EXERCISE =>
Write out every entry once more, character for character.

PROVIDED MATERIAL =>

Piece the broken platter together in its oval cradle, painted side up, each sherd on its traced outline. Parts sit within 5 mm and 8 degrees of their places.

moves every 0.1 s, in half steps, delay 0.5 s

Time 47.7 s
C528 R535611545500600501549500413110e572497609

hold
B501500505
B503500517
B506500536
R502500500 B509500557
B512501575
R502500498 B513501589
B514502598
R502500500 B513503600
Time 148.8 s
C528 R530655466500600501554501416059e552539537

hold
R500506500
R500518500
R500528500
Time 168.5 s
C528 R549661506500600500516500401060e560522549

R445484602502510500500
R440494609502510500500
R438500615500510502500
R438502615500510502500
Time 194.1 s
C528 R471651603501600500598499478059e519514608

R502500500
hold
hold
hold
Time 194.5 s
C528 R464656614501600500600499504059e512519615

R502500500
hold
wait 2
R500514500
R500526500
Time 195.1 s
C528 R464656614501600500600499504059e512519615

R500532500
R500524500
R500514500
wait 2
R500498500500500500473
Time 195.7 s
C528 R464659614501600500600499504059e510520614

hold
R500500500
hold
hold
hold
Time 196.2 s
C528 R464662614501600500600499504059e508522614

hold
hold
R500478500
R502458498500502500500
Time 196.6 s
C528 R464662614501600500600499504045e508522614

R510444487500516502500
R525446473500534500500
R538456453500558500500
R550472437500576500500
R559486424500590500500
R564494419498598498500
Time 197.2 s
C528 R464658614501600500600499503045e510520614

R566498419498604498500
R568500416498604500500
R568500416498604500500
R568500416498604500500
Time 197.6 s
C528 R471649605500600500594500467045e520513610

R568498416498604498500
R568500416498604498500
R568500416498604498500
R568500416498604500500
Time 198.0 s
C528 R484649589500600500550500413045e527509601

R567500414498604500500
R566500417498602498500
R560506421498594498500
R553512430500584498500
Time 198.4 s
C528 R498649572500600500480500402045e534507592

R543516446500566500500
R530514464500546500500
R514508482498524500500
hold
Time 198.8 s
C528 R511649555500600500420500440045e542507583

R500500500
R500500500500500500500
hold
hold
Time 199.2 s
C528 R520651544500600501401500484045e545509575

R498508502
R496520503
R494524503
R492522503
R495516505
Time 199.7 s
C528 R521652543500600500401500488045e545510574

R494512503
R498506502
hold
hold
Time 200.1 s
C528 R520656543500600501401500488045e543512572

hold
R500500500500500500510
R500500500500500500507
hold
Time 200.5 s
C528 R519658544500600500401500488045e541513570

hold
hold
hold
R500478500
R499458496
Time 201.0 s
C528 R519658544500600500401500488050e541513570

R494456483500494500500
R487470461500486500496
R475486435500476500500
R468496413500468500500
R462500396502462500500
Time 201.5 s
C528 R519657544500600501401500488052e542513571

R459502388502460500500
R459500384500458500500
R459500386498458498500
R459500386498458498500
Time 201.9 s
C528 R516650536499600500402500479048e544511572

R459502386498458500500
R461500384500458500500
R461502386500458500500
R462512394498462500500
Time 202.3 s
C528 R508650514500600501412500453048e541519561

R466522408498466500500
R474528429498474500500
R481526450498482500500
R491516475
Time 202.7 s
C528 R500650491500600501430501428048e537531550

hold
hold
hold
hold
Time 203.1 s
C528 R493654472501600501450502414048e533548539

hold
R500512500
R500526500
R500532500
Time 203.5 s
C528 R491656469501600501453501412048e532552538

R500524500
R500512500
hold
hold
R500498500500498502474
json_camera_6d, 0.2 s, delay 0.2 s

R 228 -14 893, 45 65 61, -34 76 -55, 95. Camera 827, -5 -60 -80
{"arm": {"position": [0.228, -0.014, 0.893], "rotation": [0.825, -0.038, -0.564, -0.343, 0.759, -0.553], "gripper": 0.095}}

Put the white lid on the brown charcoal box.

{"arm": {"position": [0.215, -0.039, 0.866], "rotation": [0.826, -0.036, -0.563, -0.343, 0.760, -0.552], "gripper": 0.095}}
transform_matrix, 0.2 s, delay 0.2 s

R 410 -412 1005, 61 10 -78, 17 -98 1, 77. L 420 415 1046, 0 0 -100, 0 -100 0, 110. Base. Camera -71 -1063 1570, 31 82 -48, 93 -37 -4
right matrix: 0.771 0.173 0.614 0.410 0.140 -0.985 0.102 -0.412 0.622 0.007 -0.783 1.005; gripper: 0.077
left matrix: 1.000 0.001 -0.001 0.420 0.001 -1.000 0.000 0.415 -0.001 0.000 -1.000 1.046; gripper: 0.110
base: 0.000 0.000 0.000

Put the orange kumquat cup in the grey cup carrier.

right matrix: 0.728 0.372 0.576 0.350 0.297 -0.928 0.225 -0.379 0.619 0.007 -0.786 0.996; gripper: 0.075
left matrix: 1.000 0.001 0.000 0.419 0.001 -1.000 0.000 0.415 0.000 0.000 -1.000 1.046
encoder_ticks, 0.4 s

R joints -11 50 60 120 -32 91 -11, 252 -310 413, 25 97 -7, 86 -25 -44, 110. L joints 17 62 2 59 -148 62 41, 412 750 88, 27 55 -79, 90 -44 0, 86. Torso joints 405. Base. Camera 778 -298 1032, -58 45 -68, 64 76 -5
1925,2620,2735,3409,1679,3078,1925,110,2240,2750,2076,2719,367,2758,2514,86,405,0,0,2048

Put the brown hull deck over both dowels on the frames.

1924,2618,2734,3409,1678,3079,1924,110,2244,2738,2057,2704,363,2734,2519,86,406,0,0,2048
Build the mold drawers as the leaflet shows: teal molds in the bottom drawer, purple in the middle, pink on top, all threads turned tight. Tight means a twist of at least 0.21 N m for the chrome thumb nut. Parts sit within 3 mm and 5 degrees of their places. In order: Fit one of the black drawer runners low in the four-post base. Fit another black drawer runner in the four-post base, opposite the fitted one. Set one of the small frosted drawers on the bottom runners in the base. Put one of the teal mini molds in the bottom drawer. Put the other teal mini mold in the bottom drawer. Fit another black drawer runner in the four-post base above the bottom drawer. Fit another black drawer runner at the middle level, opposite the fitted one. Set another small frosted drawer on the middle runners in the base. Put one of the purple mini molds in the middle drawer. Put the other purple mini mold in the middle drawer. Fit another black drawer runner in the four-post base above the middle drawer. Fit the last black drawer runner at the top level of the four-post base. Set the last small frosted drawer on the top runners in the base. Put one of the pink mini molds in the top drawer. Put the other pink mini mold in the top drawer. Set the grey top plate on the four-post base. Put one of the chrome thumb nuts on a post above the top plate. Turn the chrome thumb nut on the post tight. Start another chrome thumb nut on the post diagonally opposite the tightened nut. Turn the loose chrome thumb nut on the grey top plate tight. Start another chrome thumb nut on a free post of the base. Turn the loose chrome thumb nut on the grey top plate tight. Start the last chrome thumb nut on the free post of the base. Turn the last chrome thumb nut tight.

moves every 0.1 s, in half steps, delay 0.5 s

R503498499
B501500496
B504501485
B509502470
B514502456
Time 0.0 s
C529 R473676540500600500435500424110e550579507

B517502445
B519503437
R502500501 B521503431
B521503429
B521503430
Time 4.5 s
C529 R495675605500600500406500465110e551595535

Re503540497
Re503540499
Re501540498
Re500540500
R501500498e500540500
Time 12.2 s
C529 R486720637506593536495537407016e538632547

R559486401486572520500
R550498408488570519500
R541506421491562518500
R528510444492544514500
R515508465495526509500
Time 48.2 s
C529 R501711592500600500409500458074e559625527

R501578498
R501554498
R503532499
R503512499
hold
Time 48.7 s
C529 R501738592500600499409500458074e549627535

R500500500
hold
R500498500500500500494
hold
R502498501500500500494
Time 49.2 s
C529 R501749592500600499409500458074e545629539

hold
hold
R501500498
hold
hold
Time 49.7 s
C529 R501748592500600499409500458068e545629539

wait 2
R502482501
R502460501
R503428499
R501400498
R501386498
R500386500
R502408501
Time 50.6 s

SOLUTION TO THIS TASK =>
Piece the broken platter together in its oval cradle, painted side up, each sherd on its traced outline. Parts sit within 5 mm and 8 degrees of their places.

moves every 0.1 s, in half steps, delay 0.5 s

Time 47.7 s
C528 R535611545500600501549500413110e572497609

hold
B501500505
B503500517
B506500536
R502500500 B509500557
B512501575
R502500498 B513501589
B514502598
R502500500 B513503600
Time 148.8 s
C528 R530655466500600501554501416059e552539537

hold
R500506500
R500518500
R500528500
Time 168.5 s
C528 R549661506500600500516500401060e560522549

R445484602502510500500
R440494609502510500500
R438500615500510502500
R438502615500510502500
Time 194.1 s
C528 R471651603501600500598499478059e519514608

R502500500
hold
hold
hold
Time 194.5 s
C528 R464656614501600500600499504059e512519615

R502500500
hold
wait 2
R500514500
R500526500
Time 195.1 s
C528 R464656614501600500600499504059e512519615

R500532500
R500524500
R500514500
wait 2
R500498500500500500473
Time 195.7 s
C528 R464659614501600500600499504059e510520614

hold
R500500500
hold
hold
hold
Time 196.2 s
C528 R464662614501600500600499504059e508522614

hold
hold
R500478500
R502458498500502500500
Time 196.6 s
C528 R464662614501600500600499504045e508522614

R510444487500516502500
R525446473500534500500
R538456453500558500500
R550472437500576500500
R559486424500590500500
R564494419498598498500
Time 197.2 s
C528 R464658614501600500600499503045e510520614

R566498419498604498500
R568500416498604500500
R568500416498604500500
R568500416498604500500
Time 197.6 s
C528 R471649605500600500594500467045e520513610

R568498416498604498500
R568500416498604498500
R568500416498604498500
R568500416498604500500
Time 198.0 s
C528 R484649589500600500550500413045e527509601

R567500414498604500500
R566500417498602498500
R560506421498594498500
R553512430500584498500
Time 198.4 s
C528 R498649572500600500480500402045e534507592

R543516446500566500500
R530514464500546500500
R514508482498524500500
hold
Time 198.8 s
C528 R511649555500600500420500440045e542507583

R500500500
R500500500500500500500
hold
hold
Time 199.2 s
C528 R520651544500600501401500484045e545509575

R498508502
R496520503
R494524503
R492522503
R495516505
Time 199.7 s
C528 R521652543500600500401500488045e545510574

R494512503
R498506502
hold
hold
Time 200.1 s
C528 R520656543500600501401500488045e543512572

hold
R500500500500500500510
R500500500500500500507
hold
Time 200.5 s
C528 R519658544500600500401500488045e541513570

hold
hold
hold
R500478500
R499458496
Time 201.0 s
C528 R519658544500600500401500488050e541513570

R494456483500494500500
R487470461500486500496
R475486435500476500500
R468496413500468500500
R462500396502462500500
Time 201.5 s
C528 R519657544500600501401500488052e542513571

R459502388502460500500
R459500384500458500500
R459500386498458498500
R459500386498458498500
Time 201.9 s
C528 R516650536499600500402500479048e544511572

R459502386498458500500
R461500384500458500500
R461502386500458500500
R462512394498462500500
Time 202.3 s
C528 R508650514500600501412500453048e541519561

R466522408498466500500
R474528429498474500500
R481526450498482500500
R491516475
Time 202.7 s
C528 R500650491500600501430501428048e537531550

hold
hold
hold
hold
Time 203.1 s
C528 R493654472501600501450502414048e533548539

hold
R500512500
R500526500
R500532500
Time 203.5 s
C528 R491656469501600501453501412048e532552538

R500524500
R500512500
hold
hold
R500498500500498502474
json_camera_6d, 0.2 s, delay 0.2 s

R 228 -14 893, 45 65 61, -34 76 -55, 95. Camera 827, -5 -60 -80
{"arm": {"position": [0.228, -0.014, 0.893], "rotation": [0.825, -0.038, -0.564, -0.343, 0.759, -0.553], "gripper": 0.095}}

Put the white lid on the brown charcoal box.

{"arm": {"position": [0.215, -0.039, 0.866], "rotation": [0.826, -0.036, -0.563, -0.343, 0.760, -0.552], "gripper": 0.095}}
transform_matrix, 0.2 s, delay 0.2 s

R 410 -412 1005, 61 10 -78, 17 -98 1, 77. L 420 415 1046, 0 0 -100, 0 -100 0, 110. Base. Camera -71 -1063 1570, 31 82 -48, 93 -37 -4
right matrix: 0.771 0.173 0.614 0.410 0.140 -0.985 0.102 -0.412 0.622 0.007 -0.783 1.005; gripper: 0.077
left matrix: 1.000 0.001 -0.001 0.420 0.001 -1.000 0.000 0.415 -0.001 0.000 -1.000 1.046; gripper: 0.110
base: 0.000 0.000 0.000

Put the orange kumquat cup in the grey cup carrier.

right matrix: 0.728 0.372 0.576 0.350 0.297 -0.928 0.225 -0.379 0.619 0.007 -0.786 0.996; gripper: 0.075
left matrix: 1.000 0.001 0.000 0.419 0.001 -1.000 0.000 0.415 0.000 0.000 -1.000 1.046
encoder_ticks, 0.4 s

R joints -11 50 60 120 -32 91 -11, 252 -310 413, 25 97 -7, 86 -25 -44, 110. L joints 17 62 2 59 -148 62 41, 412 750 88, 27 55 -79, 90 -44 0, 86. Torso joints 405. Base. Camera 778 -298 1032, -58 45 -68, 64 76 -5
1925,2620,2735,3409,1679,3078,1925,110,2240,2750,2076,2719,367,2758,2514,86,405,0,0,2048

Put the brown hull deck over both dowels on the frames.

1924,2618,2734,3409,1678,3079,1924,110,2244,2738,2057,2704,363,2734,2519,86,406,0,0,2048
Build the mold drawers as the leaflet shows: teal molds in the bottom drawer, purple in the middle, pink on top, all threads turned tight. Tight means a twist of at least 0.21 N m for the chrome thumb nut. Parts sit within 3 mm and 5 degrees of their places. In order: Fit one of the black drawer runners low in the four-post base. Fit another black drawer runner in the four-post base, opposite the fitted one. Set one of the small frosted drawers on the bottom runners in the base. Put one of the teal mini molds in the bottom drawer. Put the other teal mini mold in the bottom drawer. Fit another black drawer runner in the four-post base above the bottom drawer. Fit another black drawer runner at the middle level, opposite the fitted one. Set another small frosted drawer on the middle runners in the base. Put one of the purple mini molds in the middle drawer. Put the other purple mini mold in the middle drawer. Fit another black drawer runner in the four-post base above the middle drawer. Fit the last black drawer runner at the top level of the four-post base. Set the last small frosted drawer on the top runners in the base. Put one of the pink mini molds in the top drawer. Put the other pink mini mold in the top drawer. Set the grey top plate on the four-post base. Put one of the chrome thumb nuts on a post above the top plate. Turn the chrome thumb nut on the post tight. Start another chrome thumb nut on the post diagonally opposite the tightened nut. Turn the loose chrome thumb nut on the grey top plate tight. Start another chrome thumb nut on a free post of the base. Turn the loose chrome thumb nut on the grey top plate tight. Start the last chrome thumb nut on the free post of the base. Turn the last chrome thumb nut tight.

moves every 0.1 s, in half steps, delay 0.5 s

R503498499
B501500496
B504501485
B509502470
B514502456
Time 0.0 s
C529 R473676540500600500435500424110e550579507

B517502445
B519503437
R502500501 B521503431
B521503429
B521503430
Time 4.5 s
C529 R495675605500600500406500465110e551595535

Re503540497
Re503540499
Re501540498
Re500540500
R501500498e500540500
Time 12.2 s
C529 R486720637506593536495537407016e538632547

R559486401486572520500
R550498408488570519500
R541506421491562518500
R528510444492544514500
R515508465495526509500
Time 48.2 s
C529 R501711592500600500409500458074e559625527

R501578498
R501554498
R503532499
R503512499
hold
Time 48.7 s
C529 R501738592500600499409500458074e549627535

R500500500
hold
R500498500500500500494
hold
R502498501500500500494
Time 49.2 s
C529 R501749592500600499409500458074e545629539

hold
hold
R501500498
hold
hold
Time 49.7 s
C529 R501748592500600499409500458068e545629539

wait 2
R502482501
R502460501
R503428499
R501400498
R501386498
R500386500
R502408501
Time 50.6 s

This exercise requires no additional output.